Atualmente, o plano em vigor ainda é o de 2008, mas, após os casos emblemáticos de trabalho escravo no Rio Grande do Sul, em fevereiro deste ano, o governo afirmou, por meio do ministro dos Direitos Humanos, Silvio Almeida, que vai rever o documento e, se houver necessidade, criar um terceiro plano. Essa afirmação foi feita no último mês de março durante o seminário Direitos Humanos e Empresas, na Câmara dos Deputados.

Trabalho escravo e o agronegócio

A atividade econômica que concentra maior número de mão de obra escravizada é a agropecuária, seguida pela construção civil e carvoaria. Segundo pesquisa realizada pelo Observatório de Erradicação do Trabalho Escravo e do Tráfico de Pessoas, no período entre 2008 e 2022, do total de trabalhadores resgatados, 46% trabalhavam no setor agropecuário, em atividades como a criação de bovinos, colheita de cana-de-açúcar e cultivo de café.

Na mesma pesquisa, os dados revelam que os locais de resgate têm crescimento econômico intenso, com oferta de trabalho com menores salários e pouca ou nenhuma qualificação profissional. 

O que os dados dizem sobre políticas públicas

O Radar SIT, ferramenta da Secretaria de Inspeção do Trabalho do MTE que fornece informações e estatísticas sobre trabalho análogo à escravidão no Brasil, evidencia que, em 2017, houve uma redução drástica no número de trabalhadores encontrados e resgatados (648 e 640, respectivamente). 

Naquele ano, houve uma série de mudanças nas leis relacionadas ao trabalho, sobretudo a terceirização (Lei 13.429/2017) e a chamada reforma trabalhista (Lei 13.467/17), ambas aprovadas durante o governo Michel Temer, que chegou a tentar alterar, por meio de portaria do MTE, o conceito de trabalho escravo, exigindo para sua caracterização, entre outras coisas, a restrição do direito de ir e vir. A ministra Rosa Weber, do Supremo Tribunal Federal (STF), no entanto, considerou que o texto violava a Constituição e acordos internacionais de que o Brasil faz parte e suspendeu o ato normativo.

Natália Suzuki, coordenadora do programa “Escravo, nem pensar!”, de prevenção ao trabalho análogo à escravidão, afirma que desde o final de 2015 e em 2016 já não havia uma priorização do combate ao trabalho escravo por parte do Estado. “Ao final de 2016 e começo de 2017, há também uma restrição no orçamento para condução de inspeções de trabalho. Veio de um cenário político desfavorável desde 2014 e que culmina em 2017″, declarou ela em entrevista à Fórum.
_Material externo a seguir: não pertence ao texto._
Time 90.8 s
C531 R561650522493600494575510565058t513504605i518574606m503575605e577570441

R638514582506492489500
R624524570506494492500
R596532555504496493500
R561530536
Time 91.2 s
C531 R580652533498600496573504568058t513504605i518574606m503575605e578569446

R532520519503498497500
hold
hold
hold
Como são realizadas as operações

As operações de resgate são realizadas conjuntamente pelo Ministério do Trabalho e Emprego, Ministério Público Federal, Ministério Público do Trabalho, Polícia Rodoviária Federal, Polícia Federal, Defensoria Pública da União e outras entidades. 
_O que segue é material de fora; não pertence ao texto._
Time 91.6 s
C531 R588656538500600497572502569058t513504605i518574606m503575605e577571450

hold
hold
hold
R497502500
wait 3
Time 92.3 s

Após receberem a denúncia, os agentes dos diversos órgãos vão ao local confirmar a existência de trabalho análogo à escravidão, coletar provas e prestar os atendimentos iniciais às vítimas, emitindo documentos necessários, providenciando o atendimento emergencial de saúde e direcionando os trabalhadores a abrigos.

Segundo a Polícia Federal, “além do resgate, a ação conjunta tem como objetivo a verificação do cumprimento das regras de proteção ao trabalho, a coleta de provas para garantir a responsabilização criminal daqueles que lucram com a exploração e a reparação dos danos individuais e coletivos”.

Como denunciar

A legislação brasileira, no art. 149 do Código Penal, prevê que a redução de um ser humano à condição análoga à de escravo é caracterizada “pela submissão de alguém a trabalhos forçados ou a jornada exaustiva, quer sujeitando-o a condições degradantes de trabalho, quer restringindo, por qualquer meio, sua locomoção em razão de dívida contraída com o empregador ou preposto”.

É possível denunciar casos ou suspeitas de trabalho escravo pelo site do Ministério Público do Trabalho ou ligar para o Atendimento ao Cidadão do seu município. O portal do governo federal também recebe denúncias, de forma remota e sigilosa, no Sistema Ipê. Há ainda o Disque 100, canal de denúncias de violação dos direitos humanos, e o Disque 158, da Ouvidoria do Ministério do Trabalho e Emprego.